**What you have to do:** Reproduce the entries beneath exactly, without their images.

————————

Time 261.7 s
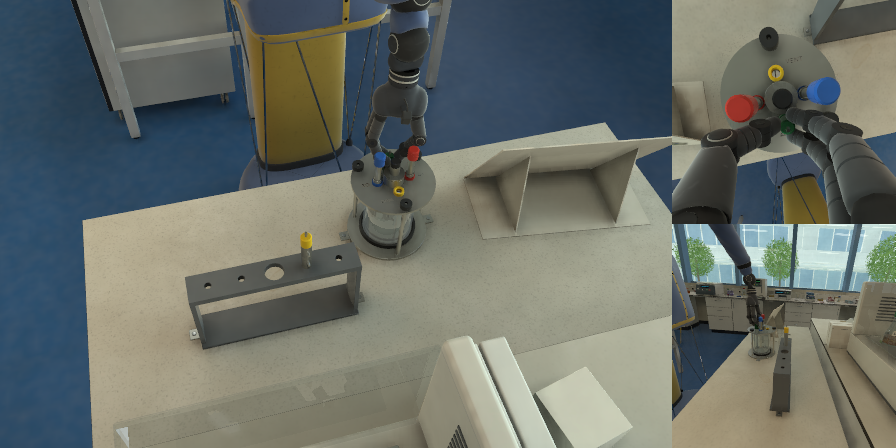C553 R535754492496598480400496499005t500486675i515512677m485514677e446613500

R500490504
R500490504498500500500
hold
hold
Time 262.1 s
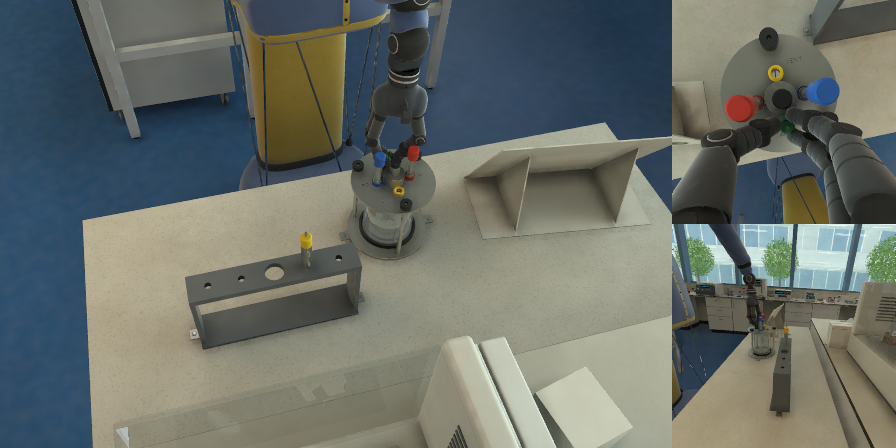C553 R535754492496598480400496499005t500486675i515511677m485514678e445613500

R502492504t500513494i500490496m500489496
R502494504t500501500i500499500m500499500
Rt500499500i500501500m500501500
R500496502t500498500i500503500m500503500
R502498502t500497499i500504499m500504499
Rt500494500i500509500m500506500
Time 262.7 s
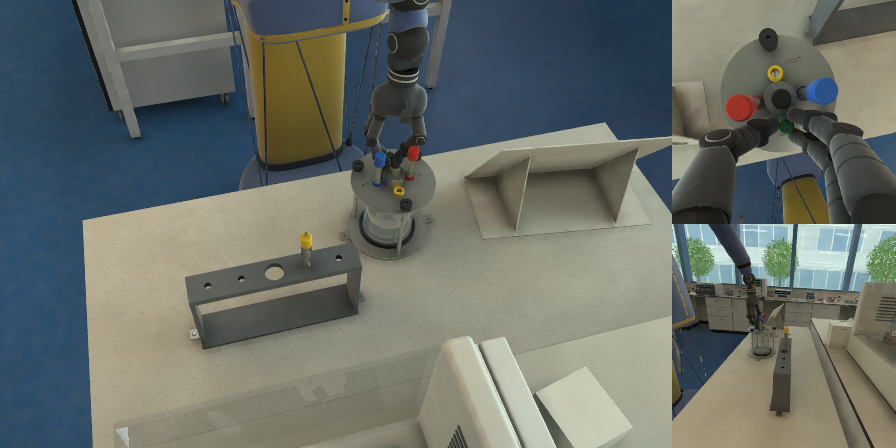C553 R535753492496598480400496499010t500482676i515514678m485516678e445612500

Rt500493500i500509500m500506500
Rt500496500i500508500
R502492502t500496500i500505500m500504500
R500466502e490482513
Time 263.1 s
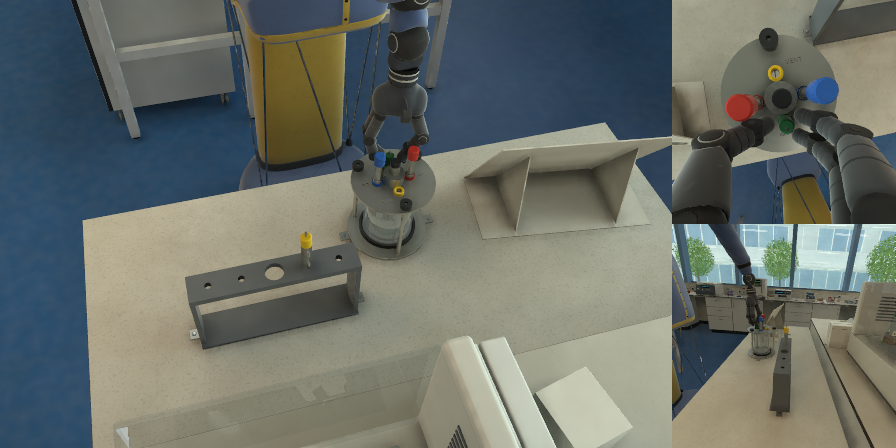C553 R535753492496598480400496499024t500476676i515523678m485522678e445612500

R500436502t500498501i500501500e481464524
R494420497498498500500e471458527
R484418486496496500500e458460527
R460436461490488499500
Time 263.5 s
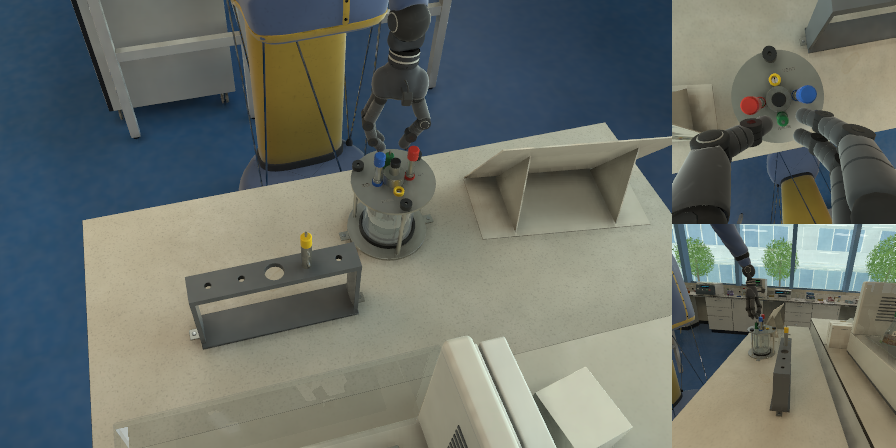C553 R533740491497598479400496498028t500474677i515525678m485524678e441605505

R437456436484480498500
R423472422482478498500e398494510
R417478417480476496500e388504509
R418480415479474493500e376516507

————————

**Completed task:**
Time 261.7 s
C553 R535754492496598480400496499005t500486675i515512677m485514677e446613500

R500490504
R500490504498500500500
hold
hold
Time 262.1 s
C553 R535754492496598480400496499005t500486675i515511677m485514678e445613500

R502492504t500513494i500490496m500489496
R502494504t500501500i500499500m500499500
Rt500499500i500501500m500501500
R500496502t500498500i500503500m500503500
R502498502t500497499i500504499m500504499
Rt500494500i500509500m500506500
Time 262.7 s
C553 R535753492496598480400496499010t500482676i515514678m485516678e445612500

Rt500493500i500509500m500506500
Rt500496500i500508500
R502492502t500496500i500505500m500504500
R500466502e490482513
Time 263.1 s
C553 R535753492496598480400496499024t500476676i515523678m485522678e445612500

R500436502t500498501i500501500e481464524
R494420497498498500500e471458527
R484418486496496500500e458460527
R460436461490488499500
Time 263.5 s
C553 R533740491497598479400496498028t500474677i515525678m485524678e441605505

R437456436484480498500
R423472422482478498500e398494510
R417478417480476496500e388504509
R418480415479474493500e376516507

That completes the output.